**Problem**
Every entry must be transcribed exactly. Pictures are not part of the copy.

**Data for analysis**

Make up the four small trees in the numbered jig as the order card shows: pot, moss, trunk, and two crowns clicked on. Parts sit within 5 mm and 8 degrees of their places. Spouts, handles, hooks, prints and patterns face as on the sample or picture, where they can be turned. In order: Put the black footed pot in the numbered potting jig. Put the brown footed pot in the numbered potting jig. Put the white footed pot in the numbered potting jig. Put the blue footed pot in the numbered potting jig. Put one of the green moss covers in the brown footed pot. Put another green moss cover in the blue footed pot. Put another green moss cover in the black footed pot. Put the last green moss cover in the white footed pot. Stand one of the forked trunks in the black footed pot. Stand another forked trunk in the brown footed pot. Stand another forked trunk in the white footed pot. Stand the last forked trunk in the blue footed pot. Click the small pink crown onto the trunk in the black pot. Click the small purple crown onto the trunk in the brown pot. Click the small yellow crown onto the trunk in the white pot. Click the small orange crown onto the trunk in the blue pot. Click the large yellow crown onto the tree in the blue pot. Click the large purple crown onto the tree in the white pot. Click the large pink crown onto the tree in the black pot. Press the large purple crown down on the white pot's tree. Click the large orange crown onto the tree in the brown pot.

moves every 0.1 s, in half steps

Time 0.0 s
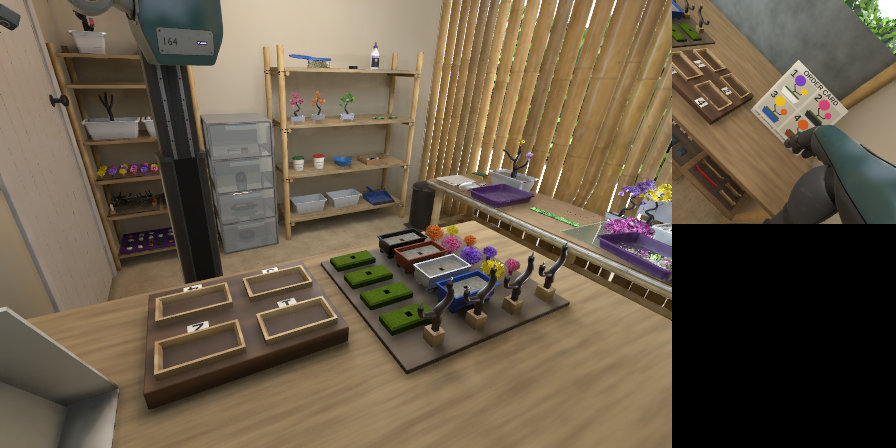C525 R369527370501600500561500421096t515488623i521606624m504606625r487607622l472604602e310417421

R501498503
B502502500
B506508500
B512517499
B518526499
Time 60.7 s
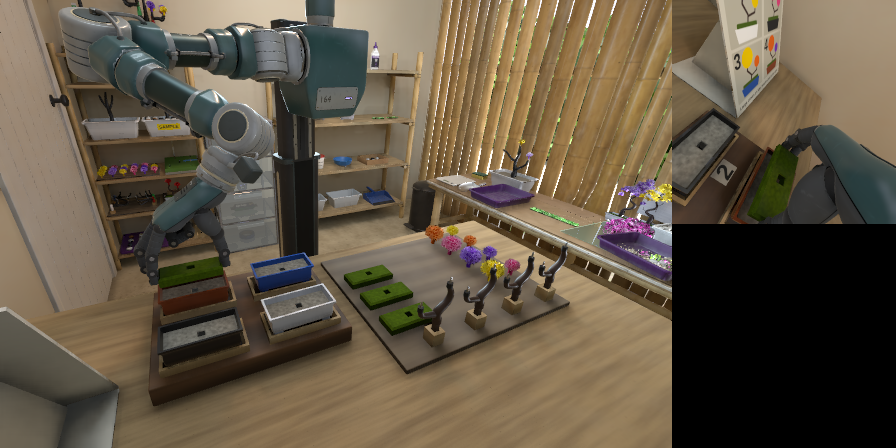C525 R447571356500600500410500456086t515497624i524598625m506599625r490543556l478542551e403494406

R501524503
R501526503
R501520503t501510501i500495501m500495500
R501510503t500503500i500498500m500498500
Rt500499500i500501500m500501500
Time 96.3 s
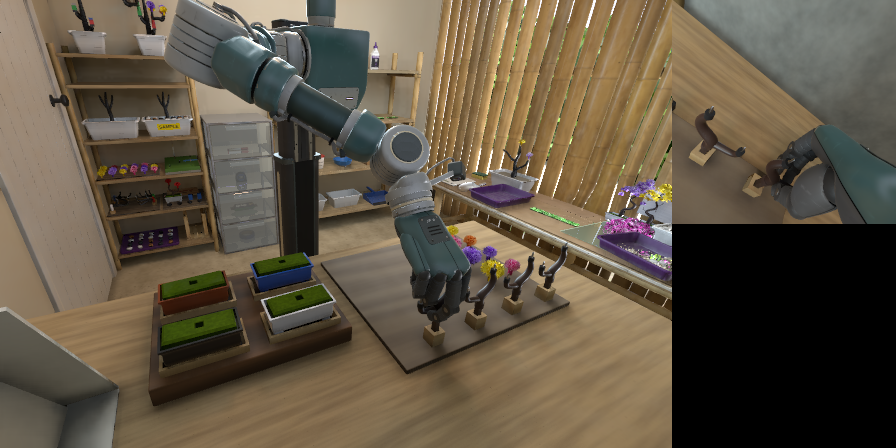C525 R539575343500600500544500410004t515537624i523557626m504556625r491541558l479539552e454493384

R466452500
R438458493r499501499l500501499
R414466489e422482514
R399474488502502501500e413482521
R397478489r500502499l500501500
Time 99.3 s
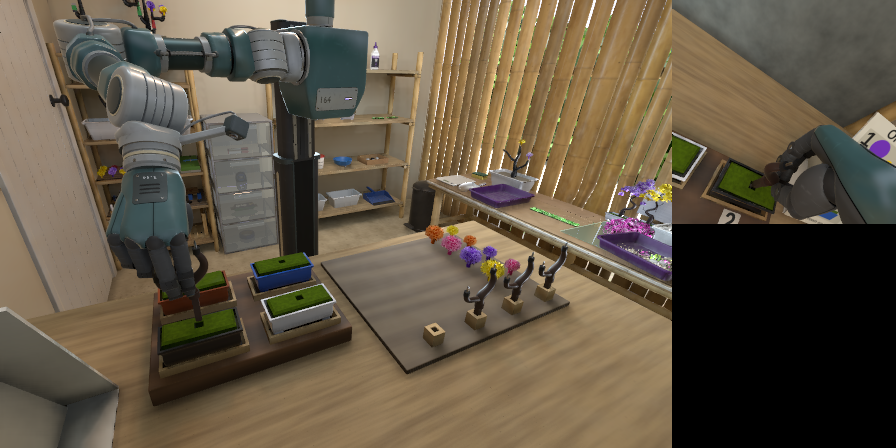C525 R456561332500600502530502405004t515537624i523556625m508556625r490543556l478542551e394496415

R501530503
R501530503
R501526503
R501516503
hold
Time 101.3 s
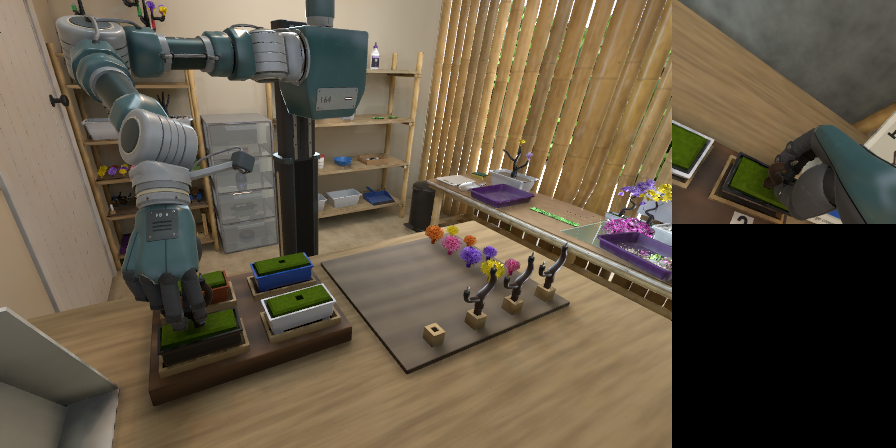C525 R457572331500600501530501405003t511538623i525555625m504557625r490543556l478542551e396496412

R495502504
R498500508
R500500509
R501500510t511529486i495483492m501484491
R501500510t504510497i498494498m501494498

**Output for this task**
Make up the four small trees in the numbered jig as the order card shows: pot, moss, trunk, and two crowns clicked on. Parts sit within 5 mm and 8 degrees of their places. Spouts, handles, hooks, prints and patterns face as on the sample or picture, where they can be turned. In order: Put the black footed pot in the numbered potting jig. Put the brown footed pot in the numbered potting jig. Put the white footed pot in the numbered potting jig. Put the blue footed pot in the numbered potting jig. Put one of the green moss covers in the brown footed pot. Put another green moss cover in the blue footed pot. Put another green moss cover in the black footed pot. Put the last green moss cover in the white footed pot. Stand one of the forked trunks in the black footed pot. Stand another forked trunk in the brown footed pot. Stand another forked trunk in the white footed pot. Stand the last forked trunk in the blue footed pot. Click the small pink crown onto the trunk in the black pot. Click the small purple crown onto the trunk in the brown pot. Click the small yellow crown onto the trunk in the white pot. Click the small orange crown onto the trunk in the blue pot. Click the large yellow crown onto the tree in the blue pot. Click the large purple crown onto the tree in the white pot. Click the large pink crown onto the tree in the black pot. Press the large purple crown down on the white pot's tree. Click the large orange crown onto the tree in the brown pot.

moves every 0.1 s, in half steps

Time 0.0 s
C525 R369527370501600500561500421096t515488623i521606624m504606625r487607622l472604602e310417421

R501498503
B502502500
B506508500
B512517499
B518526499
Time 60.7 s
C525 R447571356500600500410500456086t515497624i524598625m506599625r490543556l478542551e403494406

R501524503
R501526503
R501520503t501510501i500495501m500495500
R501510503t500503500i500498500m500498500
Rt500499500i500501500m500501500
Time 96.3 s
C525 R539575343500600500544500410004t515537624i523557626m504556625r491541558l479539552e454493384

R466452500
R438458493r499501499l500501499
R414466489e422482514
R399474488502502501500e413482521
R397478489r500502499l500501500
Time 99.3 s
C525 R456561332500600502530502405004t515537624i523556625m508556625r490543556l478542551e394496415

R501530503
R501530503
R501526503
R501516503
hold
Time 101.3 s
C525 R457572331500600501530501405003t511538623i525555625m504557625r490543556l478542551e396496412

R495502504
R498500508
R500500509
R501500510t511529486i495483492m501484491
R501500510t504510497i498494498m501494498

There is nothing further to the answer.